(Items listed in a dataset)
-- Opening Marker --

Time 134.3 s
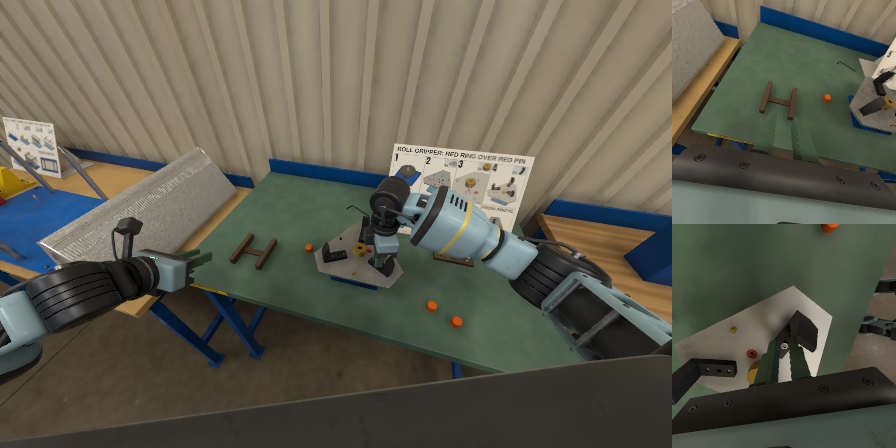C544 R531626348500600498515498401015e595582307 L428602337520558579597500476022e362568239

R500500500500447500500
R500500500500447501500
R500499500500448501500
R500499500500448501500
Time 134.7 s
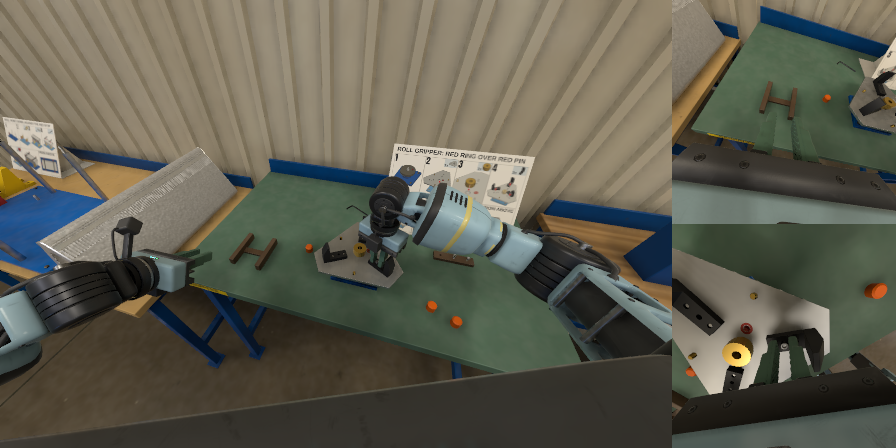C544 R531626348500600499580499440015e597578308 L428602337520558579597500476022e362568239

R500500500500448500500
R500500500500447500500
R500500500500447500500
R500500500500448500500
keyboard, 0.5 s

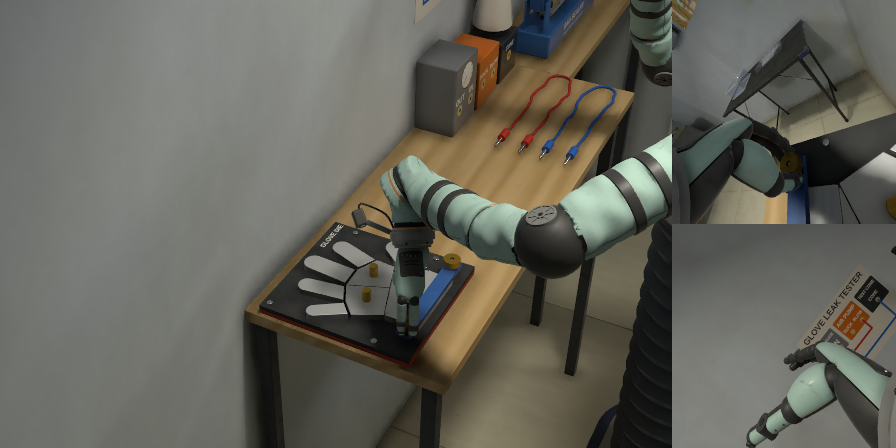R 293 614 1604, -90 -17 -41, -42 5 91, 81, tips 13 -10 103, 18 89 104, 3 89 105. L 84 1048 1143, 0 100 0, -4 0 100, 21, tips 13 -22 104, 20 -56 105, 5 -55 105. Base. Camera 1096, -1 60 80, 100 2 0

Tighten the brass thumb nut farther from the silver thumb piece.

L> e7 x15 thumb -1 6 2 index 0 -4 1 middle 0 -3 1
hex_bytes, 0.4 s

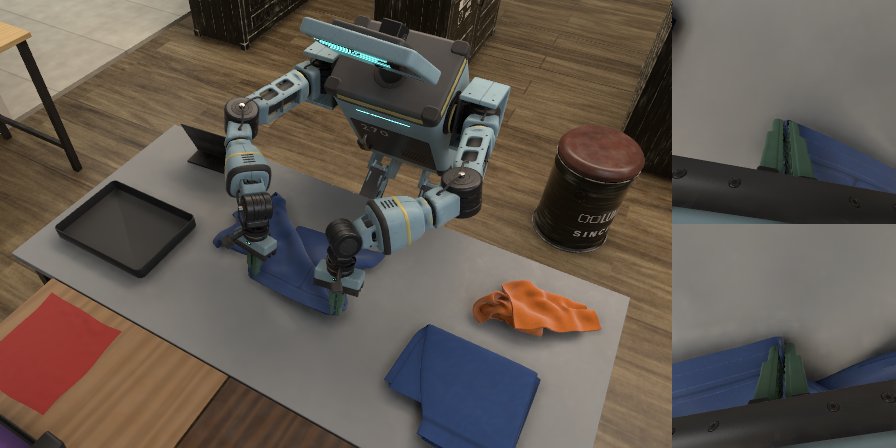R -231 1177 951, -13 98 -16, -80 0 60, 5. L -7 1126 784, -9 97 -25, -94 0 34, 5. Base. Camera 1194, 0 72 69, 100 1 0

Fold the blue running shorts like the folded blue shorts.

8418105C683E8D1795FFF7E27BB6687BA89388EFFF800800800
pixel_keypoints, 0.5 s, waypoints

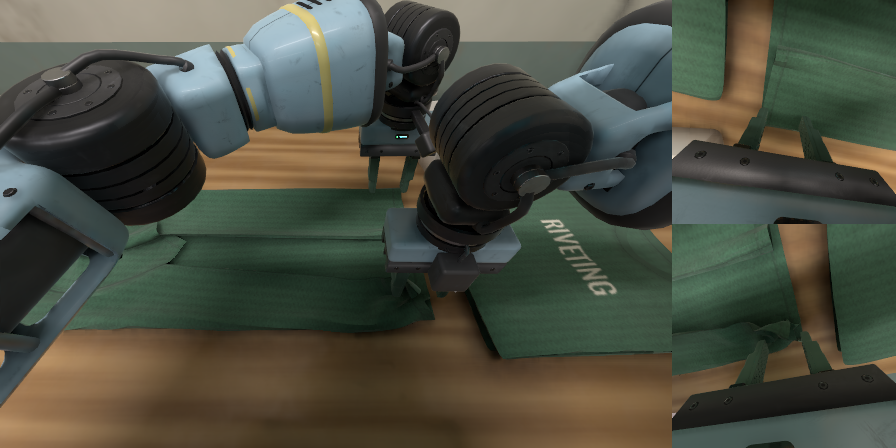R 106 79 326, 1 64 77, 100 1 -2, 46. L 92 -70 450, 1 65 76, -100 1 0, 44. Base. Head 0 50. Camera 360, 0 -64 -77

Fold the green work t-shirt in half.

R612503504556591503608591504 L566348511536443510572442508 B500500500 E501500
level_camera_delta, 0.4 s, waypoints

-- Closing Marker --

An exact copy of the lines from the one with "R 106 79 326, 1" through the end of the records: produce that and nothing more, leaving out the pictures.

R 106 79 326, 1 64 77, 100 1 -2, 46. L 92 -70 450, 1 65 76, -100 1 0, 44. Base. Head 0 50. Camera 360, 0 -64 -77

Fold the green work t-shirt in half.

R612503504556591503608591504 L566348511536443510572442508 B500500500 E501500
level_camera_delta, 0.4 s, waypoints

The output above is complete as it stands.